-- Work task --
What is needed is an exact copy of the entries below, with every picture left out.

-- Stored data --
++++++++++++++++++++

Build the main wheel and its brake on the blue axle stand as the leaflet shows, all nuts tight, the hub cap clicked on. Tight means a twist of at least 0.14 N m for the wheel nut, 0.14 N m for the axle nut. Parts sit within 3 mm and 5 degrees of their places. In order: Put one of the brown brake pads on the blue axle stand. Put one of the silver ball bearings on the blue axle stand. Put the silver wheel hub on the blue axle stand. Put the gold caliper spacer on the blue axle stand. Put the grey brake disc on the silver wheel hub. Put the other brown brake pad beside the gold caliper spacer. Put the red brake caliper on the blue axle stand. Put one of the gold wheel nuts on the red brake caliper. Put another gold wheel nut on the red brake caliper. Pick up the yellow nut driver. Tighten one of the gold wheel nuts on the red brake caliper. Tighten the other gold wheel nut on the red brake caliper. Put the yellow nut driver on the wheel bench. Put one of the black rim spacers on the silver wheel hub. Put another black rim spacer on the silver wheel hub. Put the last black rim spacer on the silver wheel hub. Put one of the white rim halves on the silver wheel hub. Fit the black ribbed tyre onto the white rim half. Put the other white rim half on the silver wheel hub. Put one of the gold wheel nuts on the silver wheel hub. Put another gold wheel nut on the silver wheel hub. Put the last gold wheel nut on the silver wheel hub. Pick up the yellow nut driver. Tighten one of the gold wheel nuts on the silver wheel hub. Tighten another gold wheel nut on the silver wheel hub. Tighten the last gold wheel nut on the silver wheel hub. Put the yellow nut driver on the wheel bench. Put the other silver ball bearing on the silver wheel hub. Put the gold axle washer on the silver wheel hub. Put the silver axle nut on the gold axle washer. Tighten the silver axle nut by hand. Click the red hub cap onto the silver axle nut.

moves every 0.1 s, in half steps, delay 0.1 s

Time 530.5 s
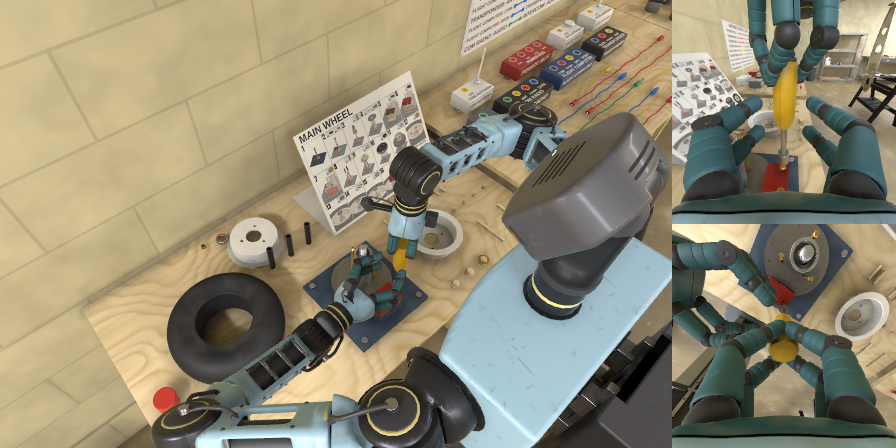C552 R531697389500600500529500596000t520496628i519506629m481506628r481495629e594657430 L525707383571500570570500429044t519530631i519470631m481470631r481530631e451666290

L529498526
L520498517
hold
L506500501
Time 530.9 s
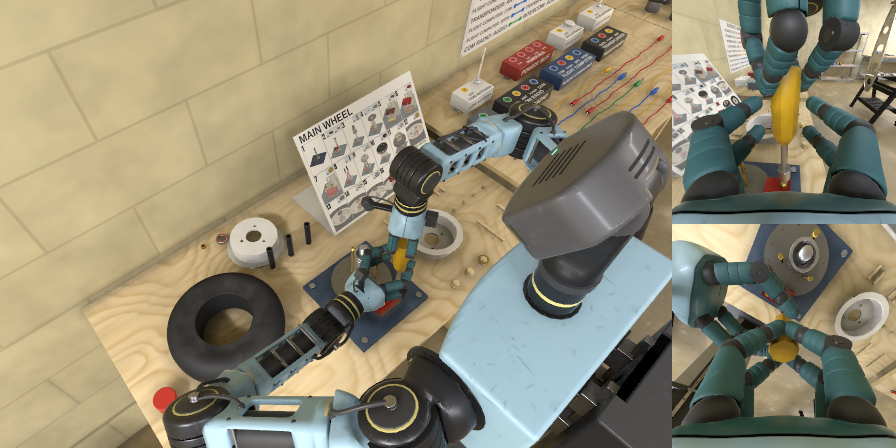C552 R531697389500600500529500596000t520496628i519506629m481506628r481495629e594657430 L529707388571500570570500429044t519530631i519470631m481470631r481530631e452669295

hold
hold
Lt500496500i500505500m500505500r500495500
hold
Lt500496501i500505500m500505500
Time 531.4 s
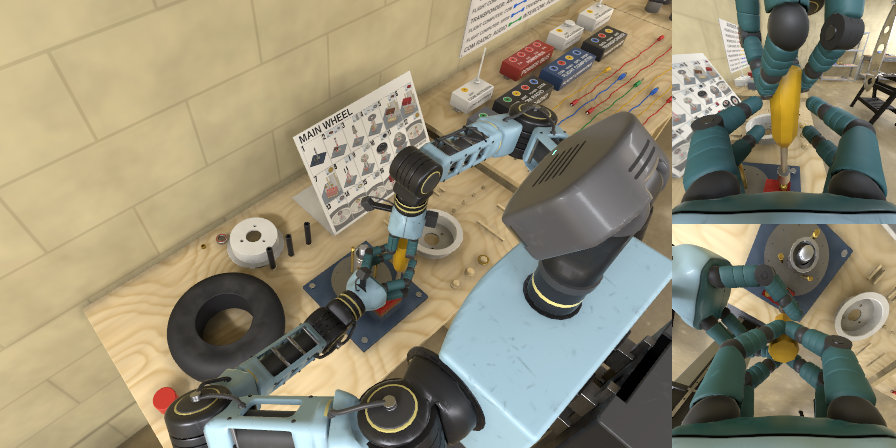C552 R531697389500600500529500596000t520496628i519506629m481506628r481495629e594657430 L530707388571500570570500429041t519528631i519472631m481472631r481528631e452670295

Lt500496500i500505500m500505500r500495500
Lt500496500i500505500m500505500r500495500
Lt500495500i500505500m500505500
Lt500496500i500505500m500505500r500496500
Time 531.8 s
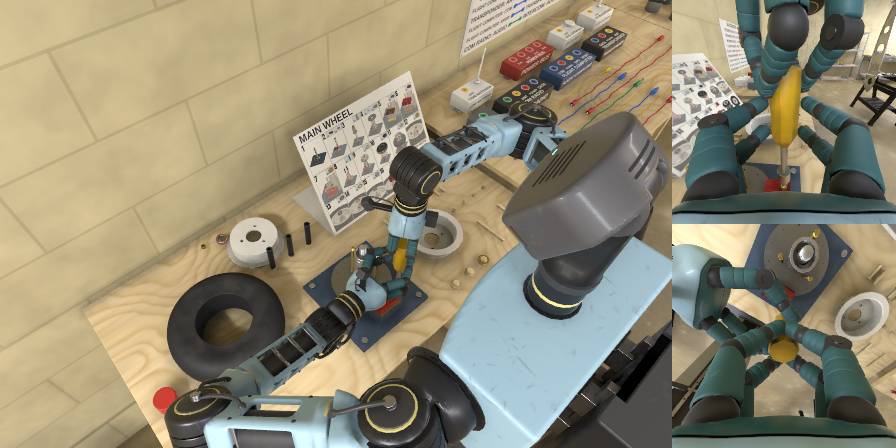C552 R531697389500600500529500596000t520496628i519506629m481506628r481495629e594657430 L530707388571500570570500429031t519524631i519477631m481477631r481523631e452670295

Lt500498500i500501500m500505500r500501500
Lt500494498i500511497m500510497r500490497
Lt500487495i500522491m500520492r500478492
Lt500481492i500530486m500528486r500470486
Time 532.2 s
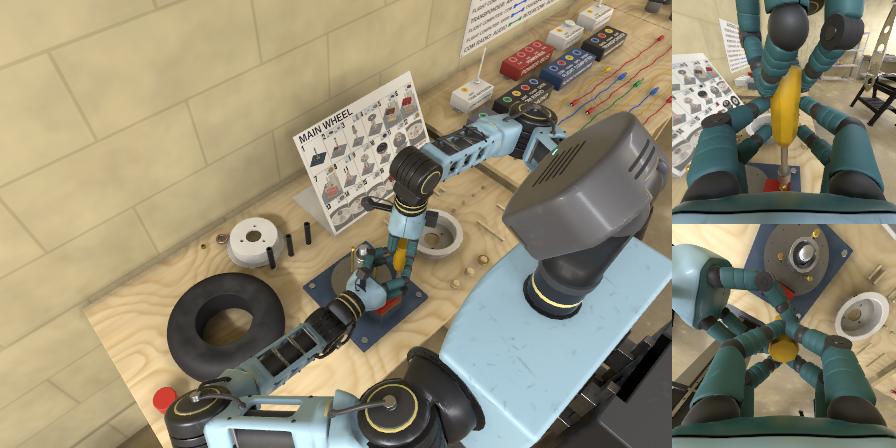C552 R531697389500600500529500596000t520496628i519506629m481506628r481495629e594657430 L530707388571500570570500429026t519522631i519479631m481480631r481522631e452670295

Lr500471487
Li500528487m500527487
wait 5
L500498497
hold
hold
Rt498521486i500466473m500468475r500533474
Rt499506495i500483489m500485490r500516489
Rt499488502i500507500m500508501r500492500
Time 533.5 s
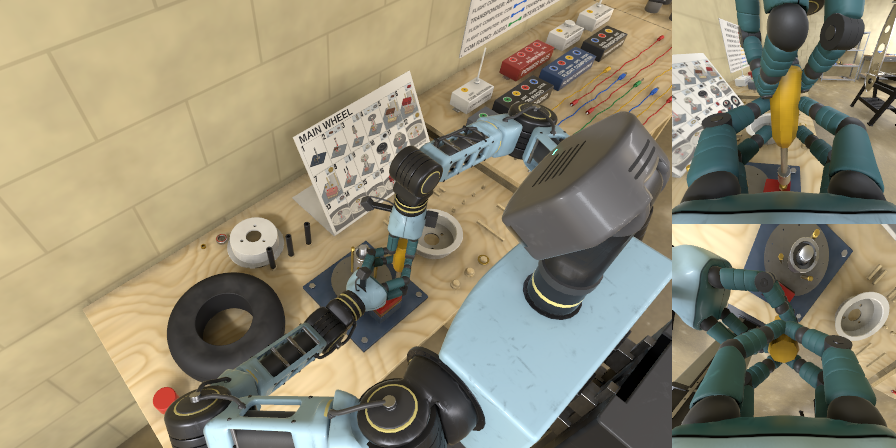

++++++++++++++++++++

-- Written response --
Build the main wheel and its brake on the blue axle stand as the leaflet shows, all nuts tight, the hub cap clicked on. Tight means a twist of at least 0.14 N m for the wheel nut, 0.14 N m for the axle nut. Parts sit within 3 mm and 5 degrees of their places. In order: Put one of the brown brake pads on the blue axle stand. Put one of the silver ball bearings on the blue axle stand. Put the silver wheel hub on the blue axle stand. Put the gold caliper spacer on the blue axle stand. Put the grey brake disc on the silver wheel hub. Put the other brown brake pad beside the gold caliper spacer. Put the red brake caliper on the blue axle stand. Put one of the gold wheel nuts on the red brake caliper. Put another gold wheel nut on the red brake caliper. Pick up the yellow nut driver. Tighten one of the gold wheel nuts on the red brake caliper. Tighten the other gold wheel nut on the red brake caliper. Put the yellow nut driver on the wheel bench. Put one of the black rim spacers on the silver wheel hub. Put another black rim spacer on the silver wheel hub. Put the last black rim spacer on the silver wheel hub. Put one of the white rim halves on the silver wheel hub. Fit the black ribbed tyre onto the white rim half. Put the other white rim half on the silver wheel hub. Put one of the gold wheel nuts on the silver wheel hub. Put another gold wheel nut on the silver wheel hub. Put the last gold wheel nut on the silver wheel hub. Pick up the yellow nut driver. Tighten one of the gold wheel nuts on the silver wheel hub. Tighten another gold wheel nut on the silver wheel hub. Tighten the last gold wheel nut on the silver wheel hub. Put the yellow nut driver on the wheel bench. Put the other silver ball bearing on the silver wheel hub. Put the gold axle washer on the silver wheel hub. Put the silver axle nut on the gold axle washer. Tighten the silver axle nut by hand. Click the red hub cap onto the silver axle nut.

moves every 0.1 s, in half steps, delay 0.1 s

Time 530.5 s
C552 R531697389500600500529500596000t520496628i519506629m481506628r481495629e594657430 L525707383571500570570500429044t519530631i519470631m481470631r481530631e451666290

L529498526
L520498517
hold
L506500501
Time 530.9 s
C552 R531697389500600500529500596000t520496628i519506629m481506628r481495629e594657430 L529707388571500570570500429044t519530631i519470631m481470631r481530631e452669295

hold
hold
Lt500496500i500505500m500505500r500495500
hold
Lt500496501i500505500m500505500
Time 531.4 s
C552 R531697389500600500529500596000t520496628i519506629m481506628r481495629e594657430 L530707388571500570570500429041t519528631i519472631m481472631r481528631e452670295

Lt500496500i500505500m500505500r500495500
Lt500496500i500505500m500505500r500495500
Lt500495500i500505500m500505500
Lt500496500i500505500m500505500r500496500
Time 531.8 s
C552 R531697389500600500529500596000t520496628i519506629m481506628r481495629e594657430 L530707388571500570570500429031t519524631i519477631m481477631r481523631e452670295

Lt500498500i500501500m500505500r500501500
Lt500494498i500511497m500510497r500490497
Lt500487495i500522491m500520492r500478492
Lt500481492i500530486m500528486r500470486
Time 532.2 s
C552 R531697389500600500529500596000t520496628i519506629m481506628r481495629e594657430 L530707388571500570570500429026t519522631i519479631m481480631r481522631e452670295

Lr500471487
Li500528487m500527487
wait 5
L500498497
hold
hold
Rt498521486i500466473m500468475r500533474
Rt499506495i500483489m500485490r500516489
Rt499488502i500507500m500508501r500492500
Time 533.5 s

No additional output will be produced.